There are exciting commercial applications where RF Microwave technology has found widespread use and acceptance. The potential of current telecommunication and wireless system installations including cellular radio, personal communication (PCS), and local area networks (LANs) are only beginning to be realized. Cable television companies are competing with communication system providers for market share in offering virtually unlimited bandwidth in the transmission of data, voice, and video information over RF carriers. Base station and mobile receiver terminals are candidates for Multi-Mix® packaging technology. The number of satellite constellations in orbit or proposed for deployment within the next decade are expanding almost daily and the need for weight reduction is paramount. Direct broadcast satellite transmission of television signals is already a major commercial market around the world, and the potential number of consumer receiver terminals in the undeveloped countries on earth is enormous.

The essential military applications that will benefit from Multi-Mix® innovations are the microwave systems on airborne and space-based radar and electronic warfare platforms. Reduced size and weight translates directly into increased payload and performance. Many millimeter-wave smart munition sensors should be candidates for this packaging approach as well.

Other Applications

A Japanese consortium of Toshiba Corp., Toyota Motor Corp., and Fujitsu recently announced a joint digital-satellite-broadcast project targeting 70 million automobiles in this island nation for personal mobile receivers. Using the 2.6 GHz S-band frequency allocation, the system will deliver TV-quality video and CD-quality audio in addition to various types of data. The development of low-cost planar, steerable phased arrays for vehicle rooftop installation has been underway in Japan for almost a decade. The microstrip patch antenna, feed-distribution network and receiver front end are proposed as a multilayer board implementation. This is one of several planned intelligent transportation system applications (ITS) where Multi-Mix® microtechnology could have a role.

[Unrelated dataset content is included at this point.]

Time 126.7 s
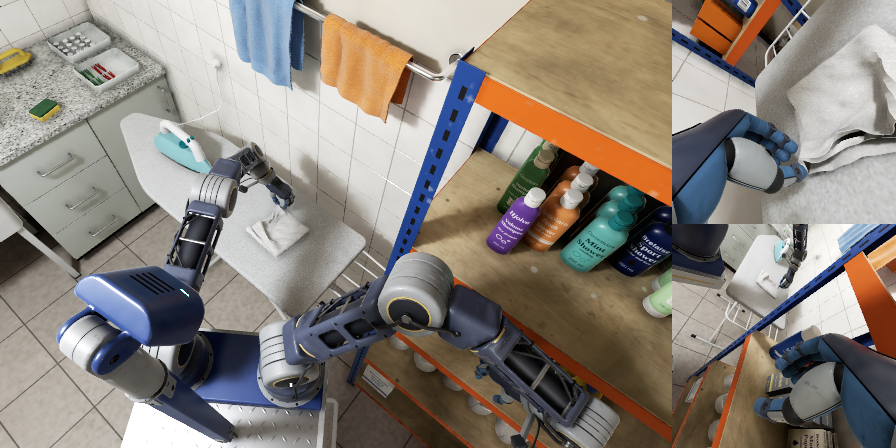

The application of Multi-Mix® technology to the computer industry is perhaps the most exciting and difficult market for which to define requirements. Clock speeds are already approaching gigabit data rates and a satisfactory solution to the high-frequency packaging problem has yet to be addressed. Current approaches have utilized existing multi-pin hybrid and multi-chip modules, which must incorporate signal integrity circuitry to compensate for delays, impedance mismatches, crosstalk and multiple reflections attributable to interface problems. Achieving high performance, low error-rate, gigabit performance will require a radical departure from present motherboard designs and pin grid array packages, especially if computers are expected to communicate using the wireless and photonic technologies of the future.

Mr. Carter said: "Globally, key account customers continue to rationalize their business, restructure and reconsider their core competencies. There is a growing trend to outsource the design and manufacture of their multi-functional modules and subsystems. Multi-Mix® microtechnology provides a cost effective solution to reduce size and weight, improve performance, and service support required by our customers."

About Merrimac

Merrimac Industries, Inc. is a leader in the design and manufacture of RF Microwave components, assemblies and Micro-Multifunction (MMFM®) Modules serving the wireless telecommunications industry worldwide with enabling technologies for commercial applications. Merrimac is focused on providing Total Integrated Packaging Solutions^TM with Multi-Mix® Microtechnology, a leading edge competency providing value to our customers through miniaturization and integration. The Multi-Mix® process for microwave, multilayer integrated MMFM® circuits is a patented method developed at Merrimac Industries based on fluoropolymer composite substrates. The fusion bonding of multilayer structures provides a homogeneous dielectric medium for superior electrical performance at microwave frequencies. The bonded layers may incorporate embedded semiconductor devices, MMICs, etched resistors, passive circuit elements and plated-through via holes to form a three-dimensional subsystem enclosure that requires no further packaging. Merrimac Industries, Inc. is ISO 9001 certified.

Merrimac Industries, Inc., with locations in West Caldwell, NJ and San Jose, Costa Rica, has approximately 170 co-workers in the design and manufacture of high-performance components and subsystems for communications, defense and aerospace applications. Merrimac (MRM) is listed on the American Stock Exchange. For more information about Merrimac Industries, visit its home page at www.merrimacind.com.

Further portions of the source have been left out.